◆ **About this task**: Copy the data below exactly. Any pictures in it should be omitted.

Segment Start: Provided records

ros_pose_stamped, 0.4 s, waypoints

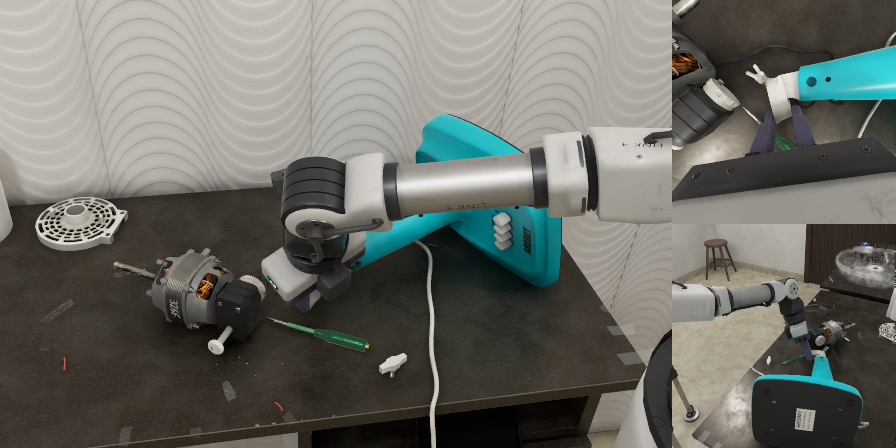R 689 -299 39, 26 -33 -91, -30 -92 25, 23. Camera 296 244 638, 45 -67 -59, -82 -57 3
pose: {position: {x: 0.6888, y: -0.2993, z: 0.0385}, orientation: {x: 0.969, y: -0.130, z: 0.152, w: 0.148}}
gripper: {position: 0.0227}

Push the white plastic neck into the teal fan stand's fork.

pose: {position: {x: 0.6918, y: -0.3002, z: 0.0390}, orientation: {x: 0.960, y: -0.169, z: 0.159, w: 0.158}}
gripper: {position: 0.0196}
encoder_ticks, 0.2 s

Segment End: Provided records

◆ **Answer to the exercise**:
ros_pose_stamped, 0.4 s, waypoints

R 689 -299 39, 26 -33 -91, -30 -92 25, 23. Camera 296 244 638, 45 -67 -59, -82 -57 3
pose: {position: {x: 0.6888, y: -0.2993, z: 0.0385}, orientation: {x: 0.969, y: -0.130, z: 0.152, w: 0.148}}
gripper: {position: 0.0227}

Push the white plastic neck into the teal fan stand's fork.

pose: {position: {x: 0.6918, y: -0.3002, z: 0.0390}, orientation: {x: 0.960, y: -0.169, z: 0.159, w: 0.158}}
gripper: {position: 0.0196}
encoder_ticks, 0.2 s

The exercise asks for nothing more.